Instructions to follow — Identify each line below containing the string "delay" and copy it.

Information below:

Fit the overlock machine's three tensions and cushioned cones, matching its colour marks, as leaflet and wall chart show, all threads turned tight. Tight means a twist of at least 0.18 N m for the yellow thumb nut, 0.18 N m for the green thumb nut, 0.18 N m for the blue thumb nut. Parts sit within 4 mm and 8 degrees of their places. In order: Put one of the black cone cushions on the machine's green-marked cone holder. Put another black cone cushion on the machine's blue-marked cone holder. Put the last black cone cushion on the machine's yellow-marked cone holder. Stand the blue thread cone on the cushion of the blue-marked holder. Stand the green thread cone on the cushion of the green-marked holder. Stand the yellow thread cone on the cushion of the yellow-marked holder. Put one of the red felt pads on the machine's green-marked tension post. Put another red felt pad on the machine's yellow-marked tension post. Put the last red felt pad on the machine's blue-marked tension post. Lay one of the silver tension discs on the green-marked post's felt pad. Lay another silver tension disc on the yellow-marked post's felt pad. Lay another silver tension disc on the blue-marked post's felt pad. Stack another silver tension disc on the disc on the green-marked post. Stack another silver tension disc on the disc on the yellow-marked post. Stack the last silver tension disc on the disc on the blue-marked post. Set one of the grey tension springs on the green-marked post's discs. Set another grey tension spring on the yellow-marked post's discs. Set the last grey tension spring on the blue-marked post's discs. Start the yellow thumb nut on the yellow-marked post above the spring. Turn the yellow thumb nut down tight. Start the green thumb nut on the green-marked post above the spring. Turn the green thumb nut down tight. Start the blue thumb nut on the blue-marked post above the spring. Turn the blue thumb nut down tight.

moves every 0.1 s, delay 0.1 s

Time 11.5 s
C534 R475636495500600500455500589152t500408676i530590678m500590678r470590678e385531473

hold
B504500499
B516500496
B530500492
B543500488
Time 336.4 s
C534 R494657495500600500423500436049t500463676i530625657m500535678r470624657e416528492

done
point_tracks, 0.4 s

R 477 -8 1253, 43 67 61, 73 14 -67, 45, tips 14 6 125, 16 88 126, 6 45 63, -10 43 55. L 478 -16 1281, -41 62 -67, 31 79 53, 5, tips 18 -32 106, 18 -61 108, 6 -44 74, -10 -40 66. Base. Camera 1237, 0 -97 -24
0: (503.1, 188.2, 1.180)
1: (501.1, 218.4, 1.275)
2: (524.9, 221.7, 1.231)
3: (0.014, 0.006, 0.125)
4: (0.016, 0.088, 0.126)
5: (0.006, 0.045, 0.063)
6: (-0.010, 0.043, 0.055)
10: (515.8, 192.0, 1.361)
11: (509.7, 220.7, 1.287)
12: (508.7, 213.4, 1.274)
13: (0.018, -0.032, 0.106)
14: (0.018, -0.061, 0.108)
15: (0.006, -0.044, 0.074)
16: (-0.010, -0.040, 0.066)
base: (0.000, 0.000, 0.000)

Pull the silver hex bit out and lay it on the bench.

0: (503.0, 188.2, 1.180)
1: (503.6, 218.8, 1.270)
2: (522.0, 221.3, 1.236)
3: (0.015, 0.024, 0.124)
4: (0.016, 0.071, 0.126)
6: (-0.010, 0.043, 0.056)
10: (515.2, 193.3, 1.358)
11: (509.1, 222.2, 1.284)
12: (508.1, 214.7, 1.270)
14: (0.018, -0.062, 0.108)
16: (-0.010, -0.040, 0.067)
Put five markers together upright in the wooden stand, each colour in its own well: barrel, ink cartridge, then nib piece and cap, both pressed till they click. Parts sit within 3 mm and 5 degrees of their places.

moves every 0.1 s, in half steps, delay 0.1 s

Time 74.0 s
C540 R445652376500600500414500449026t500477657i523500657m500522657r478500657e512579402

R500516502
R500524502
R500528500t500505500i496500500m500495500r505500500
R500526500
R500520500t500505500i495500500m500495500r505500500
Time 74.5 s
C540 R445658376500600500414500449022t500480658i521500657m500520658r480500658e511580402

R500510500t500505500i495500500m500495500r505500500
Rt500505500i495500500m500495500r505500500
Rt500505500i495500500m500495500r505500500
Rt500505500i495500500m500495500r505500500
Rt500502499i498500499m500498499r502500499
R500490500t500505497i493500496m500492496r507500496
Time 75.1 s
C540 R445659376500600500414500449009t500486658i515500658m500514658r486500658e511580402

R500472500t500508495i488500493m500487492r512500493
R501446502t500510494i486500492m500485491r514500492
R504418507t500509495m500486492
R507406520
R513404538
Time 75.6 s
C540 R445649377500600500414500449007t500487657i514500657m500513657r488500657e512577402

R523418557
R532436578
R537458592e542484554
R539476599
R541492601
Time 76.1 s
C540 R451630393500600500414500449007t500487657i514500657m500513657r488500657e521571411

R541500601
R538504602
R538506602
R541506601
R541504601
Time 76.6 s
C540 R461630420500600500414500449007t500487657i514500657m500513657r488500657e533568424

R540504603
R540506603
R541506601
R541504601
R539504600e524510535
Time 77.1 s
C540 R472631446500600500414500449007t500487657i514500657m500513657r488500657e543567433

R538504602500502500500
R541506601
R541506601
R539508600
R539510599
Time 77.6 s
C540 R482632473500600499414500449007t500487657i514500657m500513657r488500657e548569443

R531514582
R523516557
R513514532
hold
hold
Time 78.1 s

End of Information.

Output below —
moves every 0.1 s, delay 0.1 s
moves every 0.1 s, in half steps, delay 0.1 s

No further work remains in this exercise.